Yep, this is fun. Dean does everything turned up to 11, and it’s so satisfying as a fan to see wrestlers just sucking the marrow out of every minute in the ring. I also realized that the Spanish is gone! And so has Ambrose’s dominant run, as Orton feeds him to the announce table, and drags him back into the ring for more punishment. Hahahaaaaa, Ambrose snarls, “Come on! Why don’t you put some pressure on?” when Orton tries to inflict pain on that shoulder.

Back and forth, super quick, intense, and wicked. Dean Ambrose is making this worth the price of admission, plus he’s getting a big reaction from this quiet crowd, while also giving Randy Orton his ideal opponent.

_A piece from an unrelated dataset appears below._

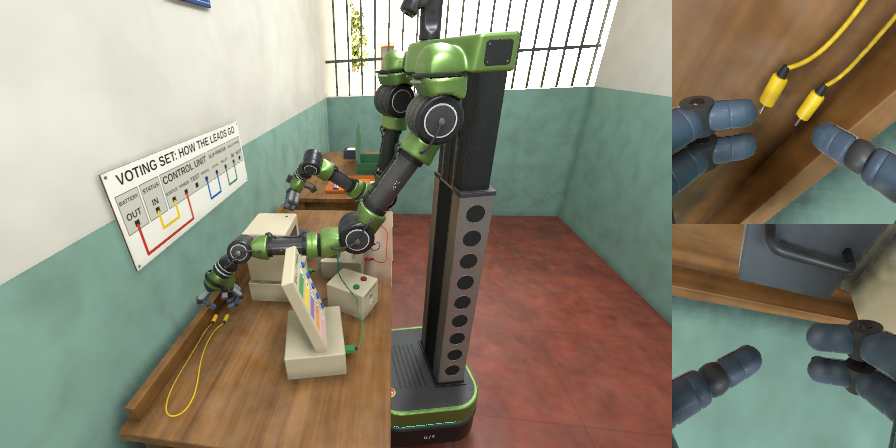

Seth Rollins interferes to save Orton from getting pinned. DQ finish. Seth pours a fan’s drink all over Ambrose while people chant “You sold out!” and Rollins’ glaring mug closes the show.

 

 

Quote of the Night

 

“What an incredible stipulation! A Lumberjack Match! Nowhere to run, nowhere to hide, and no disqualification! It’s going to be an incredible match!” – JBL reads his lines, but for some reason WWE.com decided to include this photo of him from the moment. My sentiments exactly, JBL.

 

If you’re going to watch Smackdown, just watch the Rollins/Ziggler match, Paige/Natalya, and the main event. Not only will you not miss anything else, your life will be better for avoiding it. Trust me, friends. And I neglected to give the answer to my big mysterious riddle a couple of weeks ago when Smackdown was in Orlando! The quote that I gave, “What it is, Orlando!” was from WrestleMania 24, when Raven Simone was introducing the Make-A-Wish kids in attendance. I don’t know why I always think of that quote from Raven Simone, but I wish I could purge the other quote related to that moment: Jerry Lawler squawking, “I love Raven Simone!” Gross.